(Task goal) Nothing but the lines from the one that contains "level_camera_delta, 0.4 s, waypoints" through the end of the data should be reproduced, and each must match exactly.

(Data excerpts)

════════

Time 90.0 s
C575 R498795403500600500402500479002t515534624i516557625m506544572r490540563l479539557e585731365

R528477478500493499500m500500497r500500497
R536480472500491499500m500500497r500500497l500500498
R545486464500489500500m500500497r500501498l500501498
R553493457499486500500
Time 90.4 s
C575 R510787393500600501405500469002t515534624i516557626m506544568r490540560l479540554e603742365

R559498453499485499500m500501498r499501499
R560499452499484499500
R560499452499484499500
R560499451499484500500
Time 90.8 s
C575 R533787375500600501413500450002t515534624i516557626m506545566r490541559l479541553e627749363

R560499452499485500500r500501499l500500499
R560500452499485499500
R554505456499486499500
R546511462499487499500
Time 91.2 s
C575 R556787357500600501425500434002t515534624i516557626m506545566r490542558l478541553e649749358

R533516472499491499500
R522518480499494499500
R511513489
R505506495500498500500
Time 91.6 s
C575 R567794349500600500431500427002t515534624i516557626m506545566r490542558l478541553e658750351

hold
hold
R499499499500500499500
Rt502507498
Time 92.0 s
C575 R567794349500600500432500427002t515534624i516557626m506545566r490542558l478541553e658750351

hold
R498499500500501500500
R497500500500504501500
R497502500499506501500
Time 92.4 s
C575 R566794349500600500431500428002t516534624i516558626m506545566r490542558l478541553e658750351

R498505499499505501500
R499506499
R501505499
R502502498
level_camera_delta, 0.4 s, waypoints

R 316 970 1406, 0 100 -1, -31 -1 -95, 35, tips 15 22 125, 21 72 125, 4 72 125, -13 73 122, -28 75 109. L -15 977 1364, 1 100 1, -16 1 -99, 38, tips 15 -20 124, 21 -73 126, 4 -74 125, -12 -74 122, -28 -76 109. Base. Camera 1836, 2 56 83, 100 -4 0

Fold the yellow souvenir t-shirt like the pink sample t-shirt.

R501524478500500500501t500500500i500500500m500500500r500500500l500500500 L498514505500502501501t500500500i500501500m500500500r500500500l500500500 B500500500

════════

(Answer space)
level_camera_delta, 0.4 s, waypoints

R 316 970 1406, 0 100 -1, -31 -1 -95, 35, tips 15 22 125, 21 72 125, 4 72 125, -13 73 122, -28 75 109. L -15 977 1364, 1 100 1, -16 1 -99, 38, tips 15 -20 124, 21 -73 126, 4 -74 125, -12 -74 122, -28 -76 109. Base. Camera 1836, 2 56 83, 100 -4 0

Fold the yellow souvenir t-shirt like the pink sample t-shirt.

R501524478500500500501t500500500i500500500m500500500r500500500l500500500 L498514505500502501501t500500500i500501500m500500500r500500500l500500500 B500500500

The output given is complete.